The world changes… and we with it
There was a time when every important moment in life fit on a roll of 24 photos. There was no "delete" or "second take": the smile, the wink, the hug… everything remained exactly as it came out. To call someone, we'd find coins and head to the nearest payphone. And if we wanted to send a quick message, we relied on the high-pitched click of a fax machine sending a sheet of paper miles away.
Mail arrived in the hands of a postman, with letters that smelled of ink, paper, and waiting. News was read on newspaper, which left your hands slightly stained with black ink. Music came on vinyl records, cassettes, and CDs, which had to be treated like treasures. Movies were experienced in darkened theaters, and if you wanted to watch a film at home, you went to the video store to rent it and return it rewound.

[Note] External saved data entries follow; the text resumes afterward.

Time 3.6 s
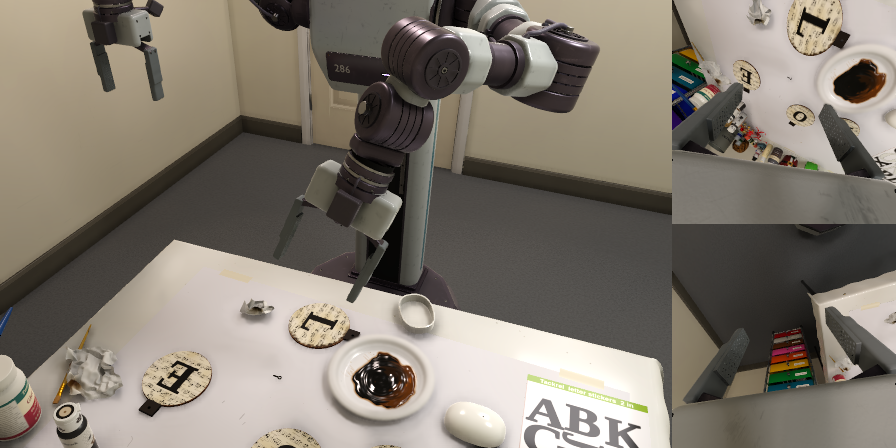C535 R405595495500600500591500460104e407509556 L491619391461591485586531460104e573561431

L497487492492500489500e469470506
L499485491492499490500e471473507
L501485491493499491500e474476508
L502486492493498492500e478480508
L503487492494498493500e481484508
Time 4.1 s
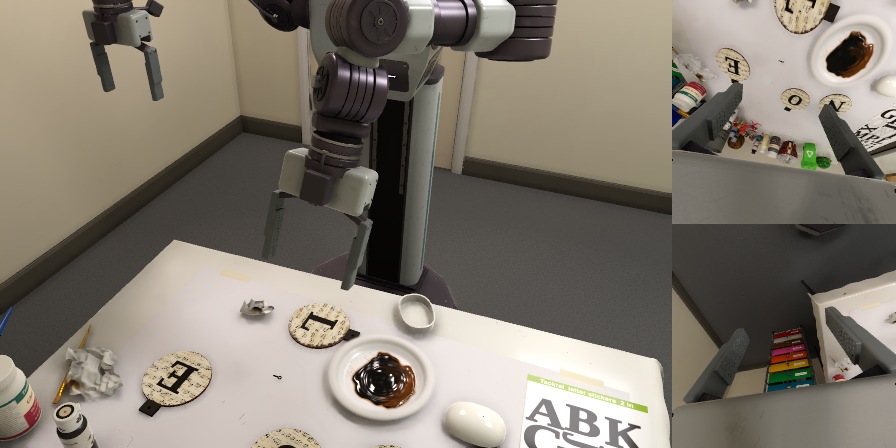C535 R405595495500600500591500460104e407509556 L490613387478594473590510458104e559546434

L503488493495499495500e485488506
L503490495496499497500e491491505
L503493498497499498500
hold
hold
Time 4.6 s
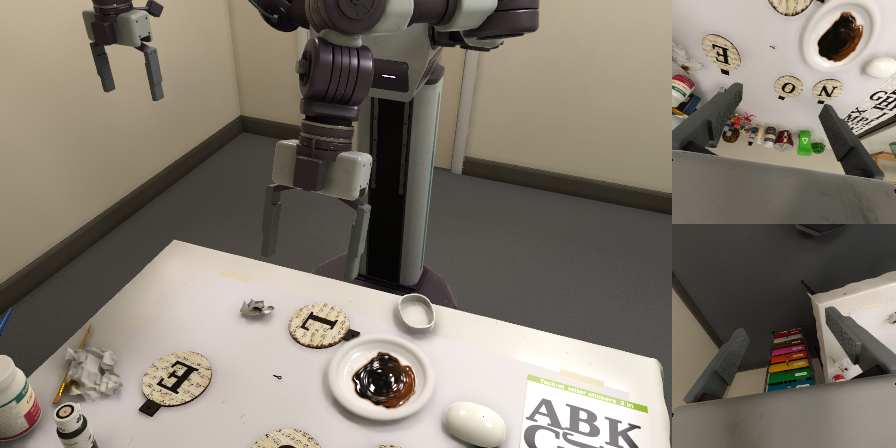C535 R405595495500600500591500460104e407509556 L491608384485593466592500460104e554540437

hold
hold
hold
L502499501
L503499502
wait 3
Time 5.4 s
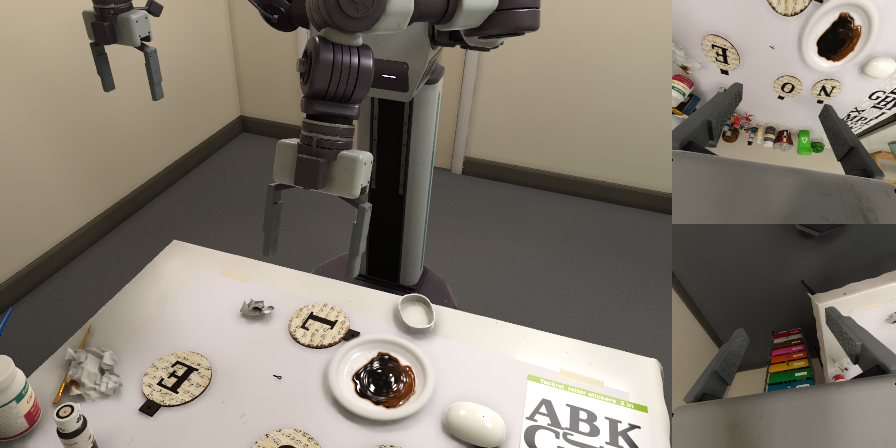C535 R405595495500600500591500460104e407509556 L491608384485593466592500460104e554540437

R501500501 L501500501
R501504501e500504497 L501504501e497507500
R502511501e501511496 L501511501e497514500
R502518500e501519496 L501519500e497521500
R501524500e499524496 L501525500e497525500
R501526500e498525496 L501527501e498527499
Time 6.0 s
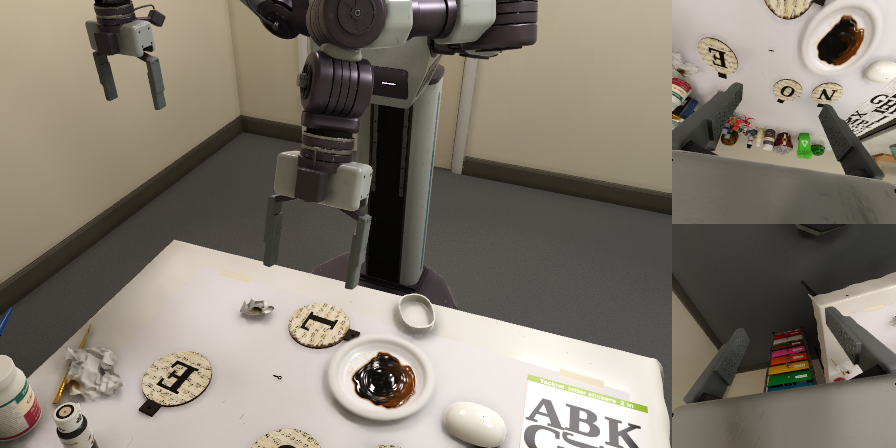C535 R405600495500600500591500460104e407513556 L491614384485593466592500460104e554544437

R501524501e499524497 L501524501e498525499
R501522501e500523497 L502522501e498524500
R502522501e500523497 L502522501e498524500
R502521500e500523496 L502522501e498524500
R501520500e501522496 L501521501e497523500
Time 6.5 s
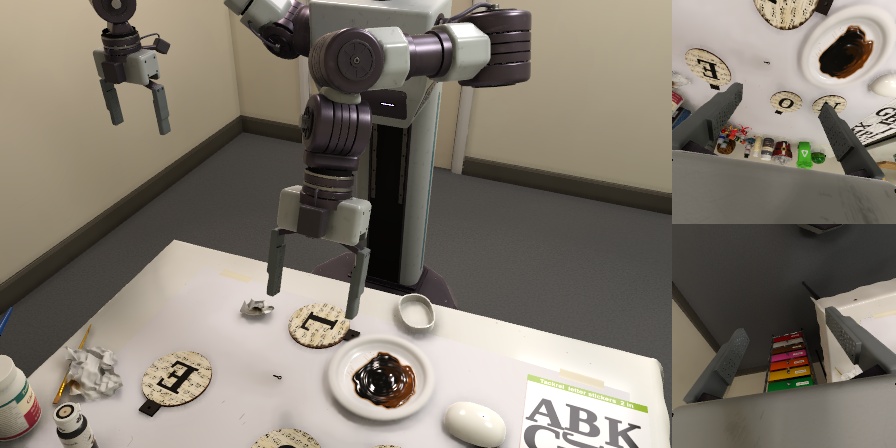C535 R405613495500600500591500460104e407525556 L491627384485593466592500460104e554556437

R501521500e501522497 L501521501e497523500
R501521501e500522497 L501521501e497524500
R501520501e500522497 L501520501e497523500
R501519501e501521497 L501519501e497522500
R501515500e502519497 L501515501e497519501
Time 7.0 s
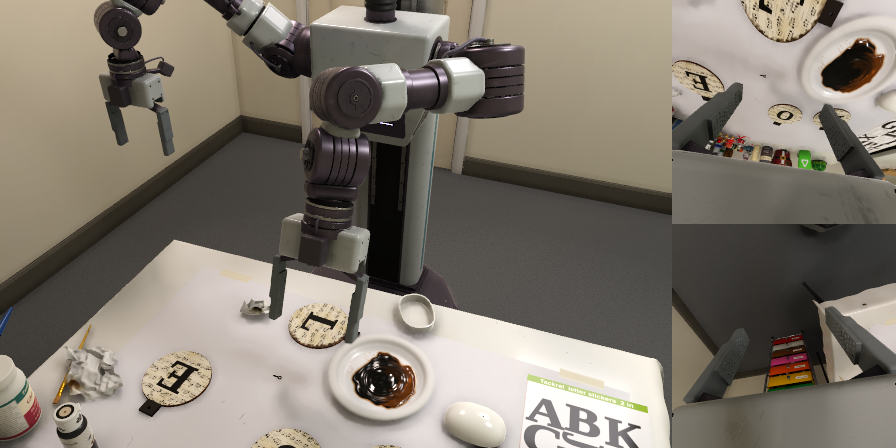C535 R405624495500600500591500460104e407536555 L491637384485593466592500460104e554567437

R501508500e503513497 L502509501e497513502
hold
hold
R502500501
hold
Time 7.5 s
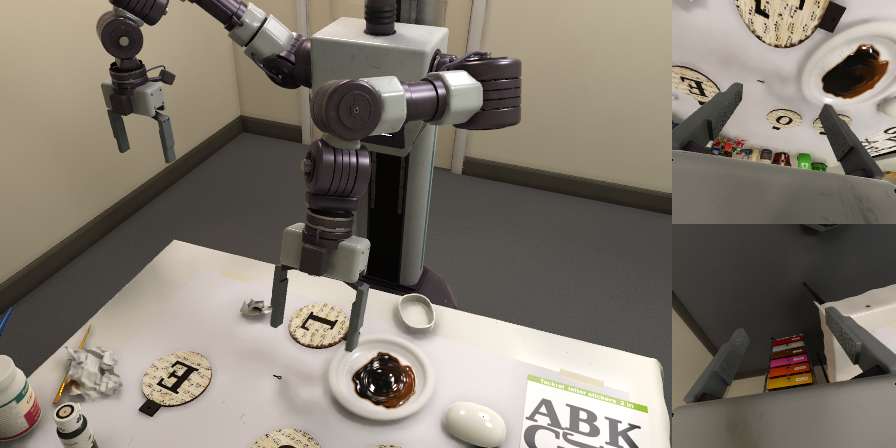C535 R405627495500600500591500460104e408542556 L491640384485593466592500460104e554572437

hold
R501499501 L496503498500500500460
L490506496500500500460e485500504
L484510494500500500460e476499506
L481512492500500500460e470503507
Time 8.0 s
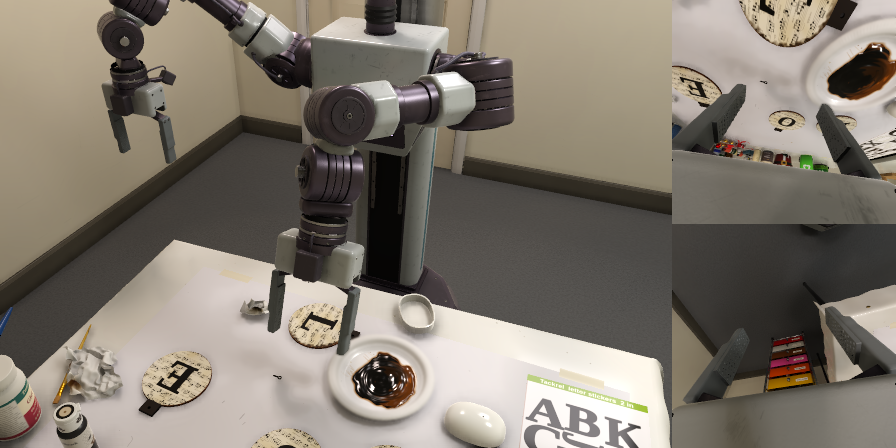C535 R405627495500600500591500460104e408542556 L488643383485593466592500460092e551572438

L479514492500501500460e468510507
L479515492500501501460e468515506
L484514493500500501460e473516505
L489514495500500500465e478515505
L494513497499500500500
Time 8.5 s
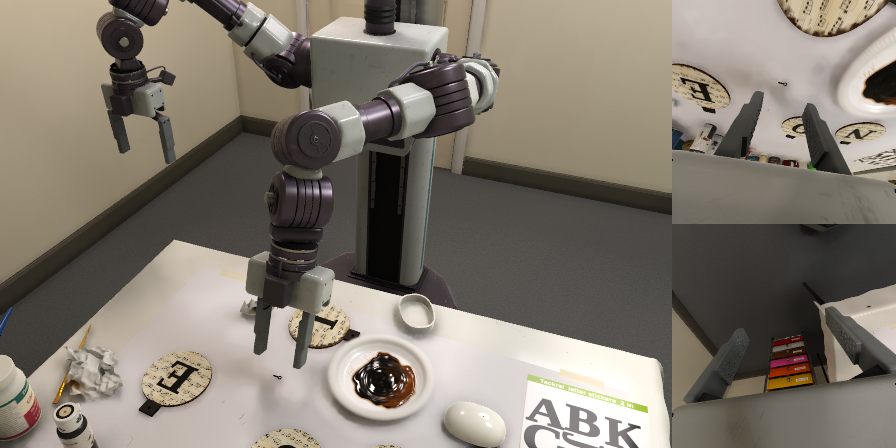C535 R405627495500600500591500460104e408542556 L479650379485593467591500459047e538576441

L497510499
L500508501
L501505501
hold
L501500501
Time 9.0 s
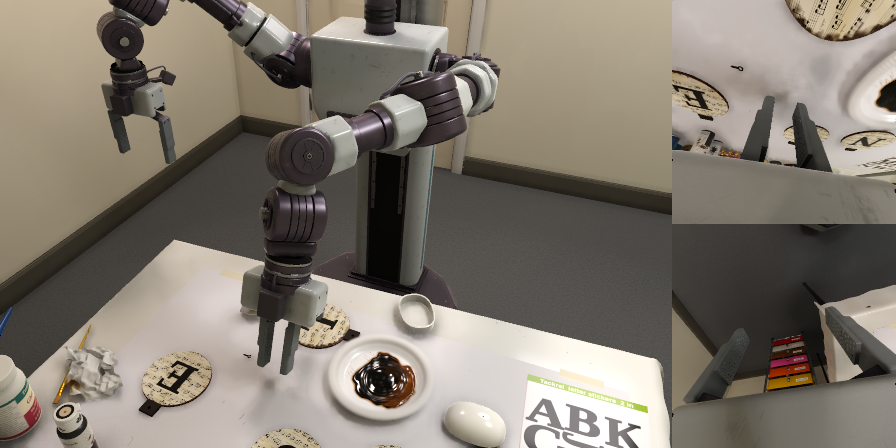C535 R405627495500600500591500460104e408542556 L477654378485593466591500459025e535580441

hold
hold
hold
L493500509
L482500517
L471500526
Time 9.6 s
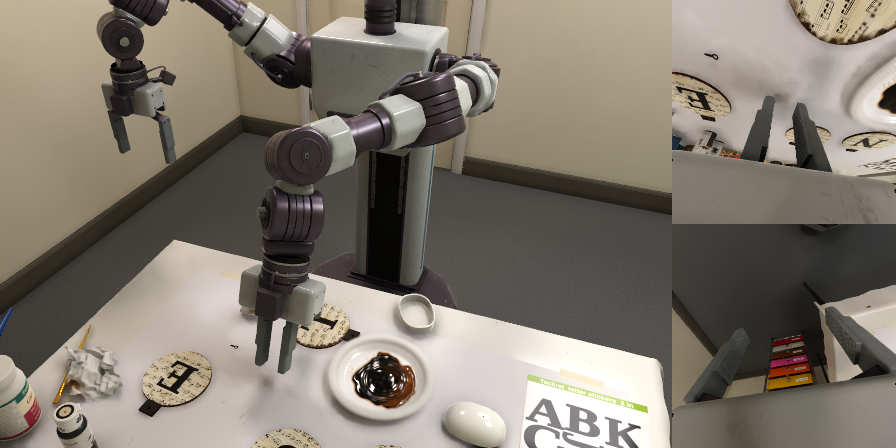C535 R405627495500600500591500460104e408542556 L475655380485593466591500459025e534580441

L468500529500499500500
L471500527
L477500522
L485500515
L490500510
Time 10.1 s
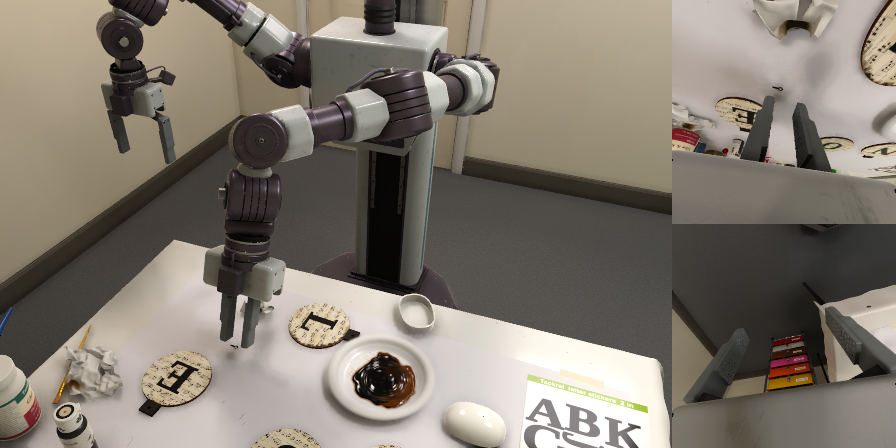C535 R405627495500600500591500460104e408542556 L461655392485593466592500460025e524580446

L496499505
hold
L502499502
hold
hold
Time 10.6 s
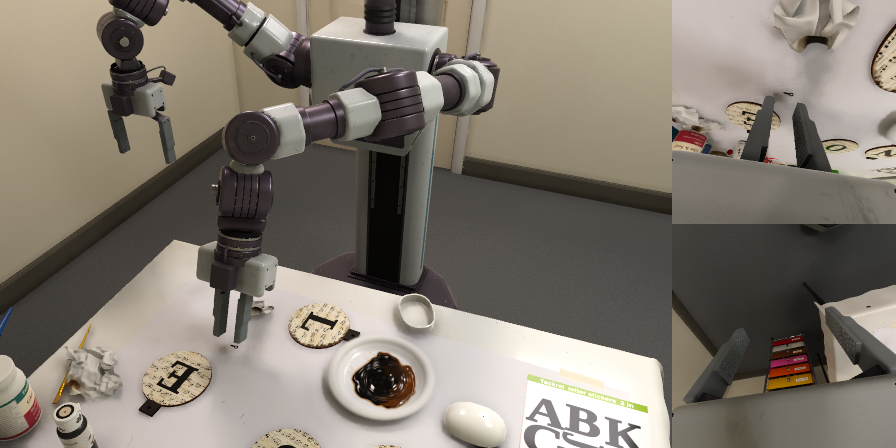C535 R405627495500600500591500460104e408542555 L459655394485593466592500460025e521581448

Today, all of that fits into a glass rectangle that we carry in our pocket.
The camera, the telephone, the fax machine, the mail, the calendar, the newspaper, the music store, and even the video rental store… everything has been replaced by a touchscreen and an internet connection. What once required time, patience, and physical presence now happens in seconds.
Change isn't bad, but it's not innocent either. We've gained immediacy, but lost pauses. We've gained access, but reduced the waiting that made some things more valuable. The world changes, and with it, we do too. And although technology simplifies, it's good to remember that not everything valuable is measured in speed… that there are still things that deserve to be experienced slowly.
Perhaps the challenge today is not adapting to change—because we already do that—but deciding what we don't want to lose along the way.
"There is a time for everything, and a season for every activity under the heavens."